Pedras podem causar ferimentos ou construir fortalezas. Ou os dois. Depende de quem as usa. Sergio Ballouk recolhe as pedras do meio do caminho e as transforma em poesias. Polindo as pedras ao toque do tambor, o poeta ilumina as palavras com seu lirismo preto e periférico, úmido de sambas e gingas, afeto e sensibilidade. Neste que é seu quarto livro, Ballouk sabe que o desafio diante do papel é solitário: “só / papel / caneta / e esse riacho / de sentimentos / rinha particular / de pertencimentos”. O poeta precisa escrever-se e, assim, escrever também os sentimentos de seu povo: “corre pela clareira, aldeia, capão e vargem / negro abusado, de sapato e carta nas mãos / corre gritando, anunciando que é: / o corte do machado / o grito da cachoeira / o terror negro encarnado”. As memórias se desfiam, os detalhes se revelam. Talvez a poesia seja esse prestar atenção às coisas mínimas do dia a dia, aos pormenores dos fatos que importam: “foi um pouco desse cheiro / que guardei no frasco íntimo / guardei no fundo do arco-íris / no lado esquerdo da gaveta”. O amor está presente e um lirismo genuíno transborda das páginas: “muito antes vem a sua luz / de mulher plena, feliz e verdadeira / estrela negra do dia e da noite / sim… noite… sem sutilezas”. O poeta passa por temas como ancestralidade, família, paternidade, costurando um roteiro que nos soa familiar e próximo, como um samba nostálgico: “tem samba manhãzinha / escorregadio na caneta / vem chegando malandreado / sussurrado a noite inteira / vem depois que sonho com ela / e faço juras de amor / e me pego no banheiro / cantarolando no chuveiro”. Esse livro, que nasce na zona norte de sampa, vem lapidado como pedra preciosa.

Vozes Insurgentes De Mulheres Negras
Organizadora: Bianca Santana

O 25 de julho, dia internacional da mulher negra latino-americana e caribenha, oferece a oportunidade de refletirmos sobre as diversas lutas das mulheres afro-brasileiras. No campo da palavra escrita, muito já se produziu sobre essas mulheres, especialmente na área acadêmica. Mas, além do discurso sobre a mulher, há também a produção escrita própria dessas mulheres, que marca o seu protagonismo, produção que tem aumentado ao longo dos anos, seja na área da ficção ou da pesquisa acadêmica.
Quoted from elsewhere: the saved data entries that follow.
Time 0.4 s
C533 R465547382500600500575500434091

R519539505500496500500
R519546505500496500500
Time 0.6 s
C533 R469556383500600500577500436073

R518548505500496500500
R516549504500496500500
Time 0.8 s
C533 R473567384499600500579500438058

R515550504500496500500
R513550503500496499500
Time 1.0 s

O livro Vozes Insurgentes de Mulheres Negras tem a proposta de trazer as múltiplas vozes dessas mulheres por meio de depoimentos, artigos de jornal, letras de música, ensaios, entrevistas e poemas. No livro, essas vozes atravessam o tempo, vindas desde o século XVIII, com a carta de Esperança Garcia, até o século XXI, com a poesia de Conceição Evaristo, passando por Lélia Gonzalez, Laudelina de Campos, Carolina de Jesus, Leci Brandão, Neusa Maria Pereira, Mãe Stella de Oxóssi, Matilde Ribeiro e tantas outras personalidades significativas para a história e cultura afro-brasileiras. Essas vozes se insurgem contra os quadros de subordinação e é importante poder lê-las, pois trazem a visão de mundo e a subjetividade de parcela da população que foi silenciada durante muito tempo. Ler o livro é fazer essas vozes ressoarem com força.
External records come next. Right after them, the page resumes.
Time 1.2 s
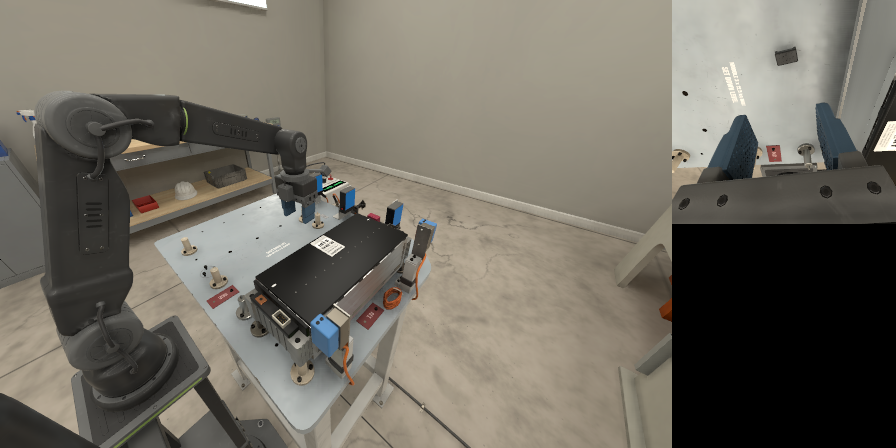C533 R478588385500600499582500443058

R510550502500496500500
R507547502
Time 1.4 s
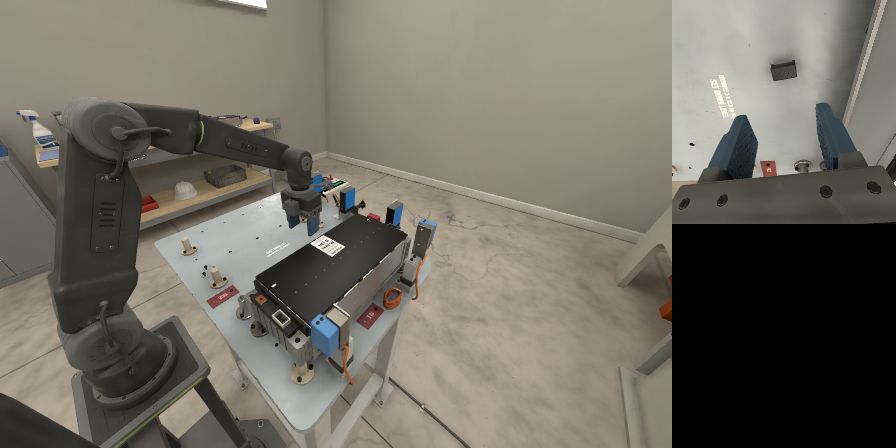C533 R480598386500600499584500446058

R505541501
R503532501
Bucala, A Pequena Princesa Do Quilombo Do Cabula
Davi Nunes / Ilustrações: Daniel Santana

Bucala era a menina mais bonita do quilombo do Cabula. Quase toda manhãzinha o cabelo de Bucala era trançado com carinho por sua mãe. Quase toda noite seu pai a segurava pela cintura e a erguia ao céu, brincando com ela. Desses atos de afeto e da energia pura do quilombo, o axé, nascia a magia que envolvia a vida de Bucala. Ela voava no pássaro preto, cavalgava a onça suçuarana e mergulhava no reino das águas doces. A mata ao redor do quilombo era como uma muralha, que protegia aquele mundo onde Bucala era uma princesa. Havia os perigos que ameaçavam o lugar, homens com palavras horríveis tatuadas na pela e na testa. Mas podemos sentir que Bucala era feliz e estava segura. Esse mundo que o autor Davi Nunes nos mostra está enraizado nas tradições afro-brasileiras e o texto é um exemplo de que temos um rico imaginário de onde podemos extrair histórias que têm a força de encantar. Ao falar sobre a vida de Bucala, Davi nos fala dos quilombos, dos afetos entre pais e filhos, de sonhos e da magia que nasce da coroa de Bucala, uma coroa formada pelos seus cabelos crespos. Davi usa de forma criativa esses elementos de nossa história e nos conduz por um texto cheio de imaginação e encanto.